Monday, October 10, 2016

THE TWO GENTLEMEN OF VERONA at Sam Wanamaker Theatre - a new low in lows...

In the 34 years that I have been a proper theatregoer I have, naturally, seen some bad productions but I have never left a show in the interval of my own accord - yes I left Kate Mitchell's UNCLE VANYA at the Young Vic at the interval but that was at the prompting of my friend Jane who had bought the tickets for my birthday; she said she would rather buy me dinner at the late and great Alfred's on Shaftesbury Avenue.  So, Linus Roache as UNCLE VANYA or Alfred's summer pudding?  Absolutely no-brainer.

Apropos, here are some Shakespeare productions that had me chewing my programme in anger, frustration or boredom:  The National Theatre's recent AS YOU LIKE IT which I blogged was "a superficial production where the set and cast were all surface with no real insight offered or found", the National's 2011 TWELFTH NIGHT directed by Sir Peter Hall and starring his daughter where I thought "Time and again Rebecca Hall give us true moments of jaw-dropping thinness"There was Ian Rickson's 2011 HAMLET at the Young Vic when I blogged that it "all smacked of a 1970s theatre collective production" and, showing that the Old Vic can put on ghastly Shakespeare too, the truly bizarre MUCH ADO ABOUT NOTHING from 2013 mis-directed by Mark Rylance where I blogged "I didn't hate it.  It just left me bemused and frustrated that it was allowed to be presented as such". But despite all the above, at least I stayed till the curtain call.

Then last week this happened...


Yes Constant Reader, I left in the interval.  It was either that or lose my sanity.

Thank you Nick Bagnall - your ghastly production has done what no other director has ever made me do.  THE TWO GENTLEMEN OF VERONA is rarely produced so here was the perfect chance to see it.  But no... I had reckoned without Nick Bagnall deciding to set it in the Swinging 1960s.  His reason?  Because the play is about young people discovering life and they did that in 1966, oh and he is 'obsessed' with the 1960s.  Thankfully the programme had a synopsis which I had to read at the end of the first act as this awful production was so confusing and ghastly.

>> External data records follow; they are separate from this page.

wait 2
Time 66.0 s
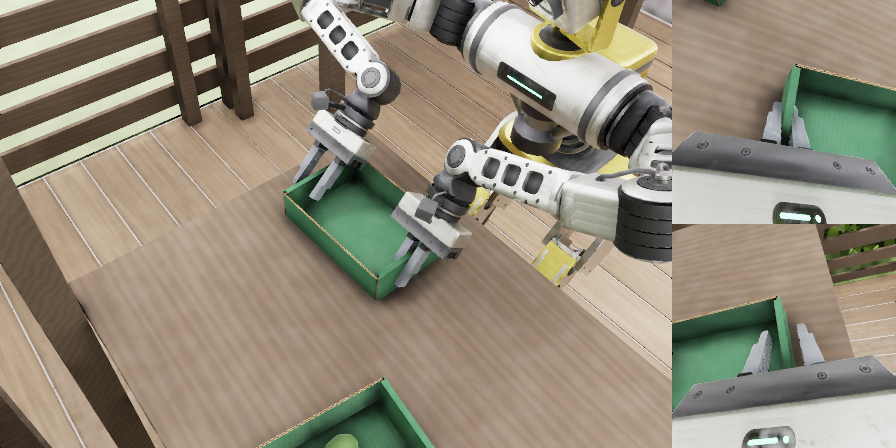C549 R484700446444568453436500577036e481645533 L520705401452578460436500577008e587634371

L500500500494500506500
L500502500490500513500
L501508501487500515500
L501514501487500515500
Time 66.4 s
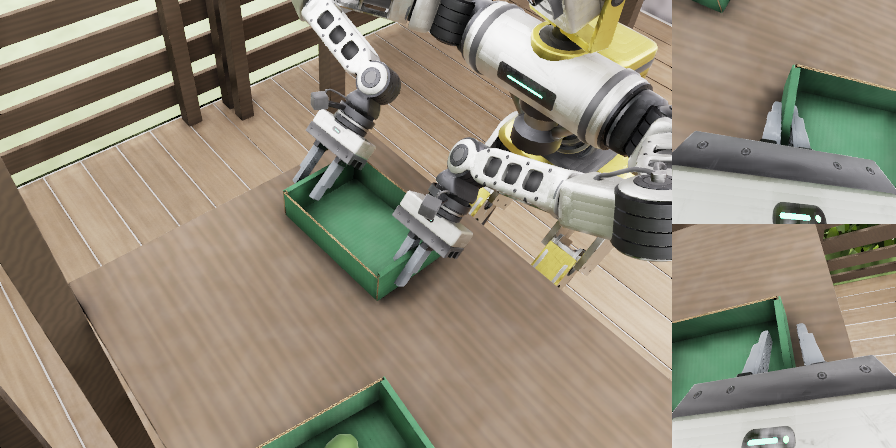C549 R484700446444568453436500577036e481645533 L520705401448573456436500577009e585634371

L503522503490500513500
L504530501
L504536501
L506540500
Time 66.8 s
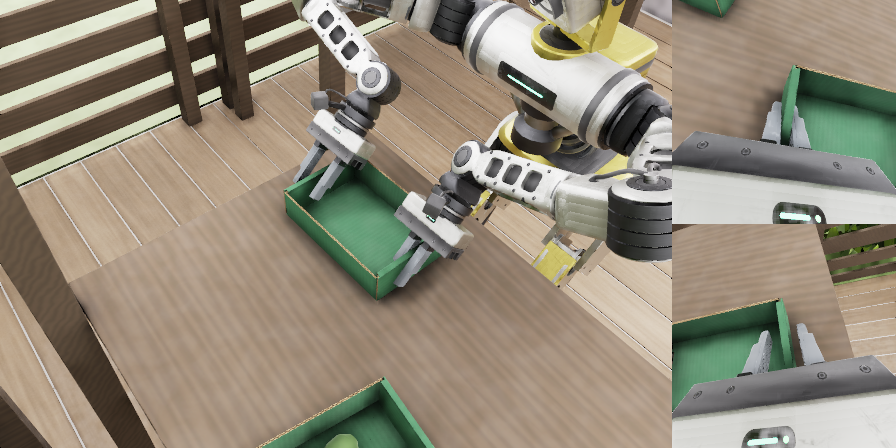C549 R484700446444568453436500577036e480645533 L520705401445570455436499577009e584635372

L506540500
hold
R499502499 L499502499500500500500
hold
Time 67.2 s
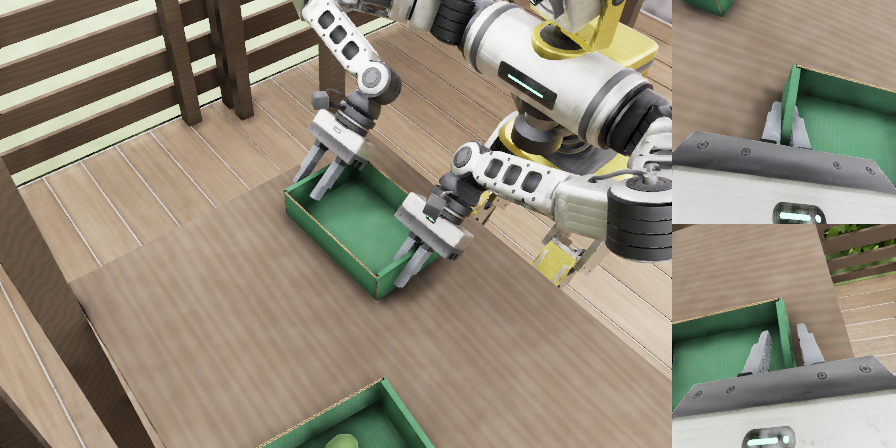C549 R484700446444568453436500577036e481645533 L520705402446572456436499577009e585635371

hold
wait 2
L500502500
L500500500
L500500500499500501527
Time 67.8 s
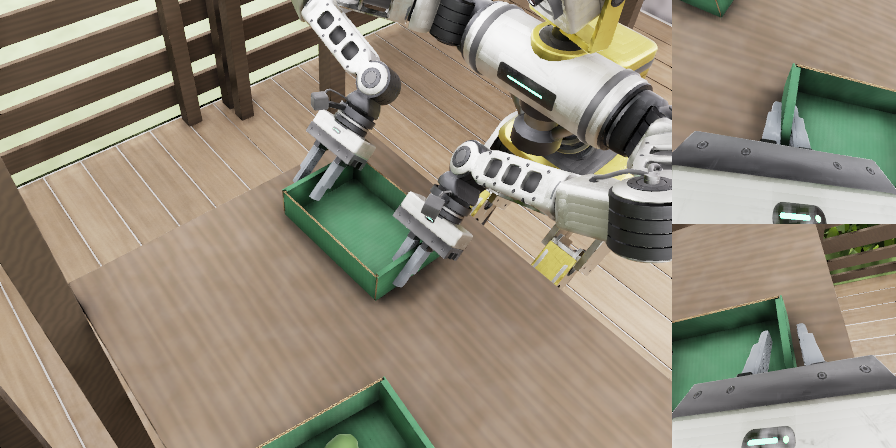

Owen hit the nail on the head when he said it felt like a production the Upper Sixth had been allowed to put on as part of their drama studies.  This is actually a touring production for the Globe and Liverpool Everyman & Playhouse.  It should have stayed beyond the pale.

Bagnall had the whizzer idea of stopping the action every so often with cod-60s music...  if he wanted to stage a musical version of the play, why not go for the 1971 Broadway musical that won Tony Awards for Best Musical and Best Book?

The cast were woeful but special mention must be made of Garry Cooper who played the nasty Duke of Milan like the Geoff Tracy "Thunderbirds" puppet operated by someone with Parkinsons.  A more ugly performance it would be hard to imagine.

The cast were grindingly amateur and I hope to never see them on a London stage ever again.

However the main culprit for this theatrical cesspit is the Globe's éminence merde Emma Rice.  Her ghastly stamp is all over this and it fits in nicely with her reductive ethos: strip everything down to the barest minimum, cross-cast with untalented performers who however are the right gender or race to fit your Politically-Correct check list, make it understandable to anyone with no brain, distract with colour and noise to disguise the paucity of soul or emotion - oh and ramp up the mugging so it feels like New York in the 1970s.

Emma Rice has called her first season Wonder... 

I Wonder if I will ever go back to the Globe as long as her shiteous reign lasts.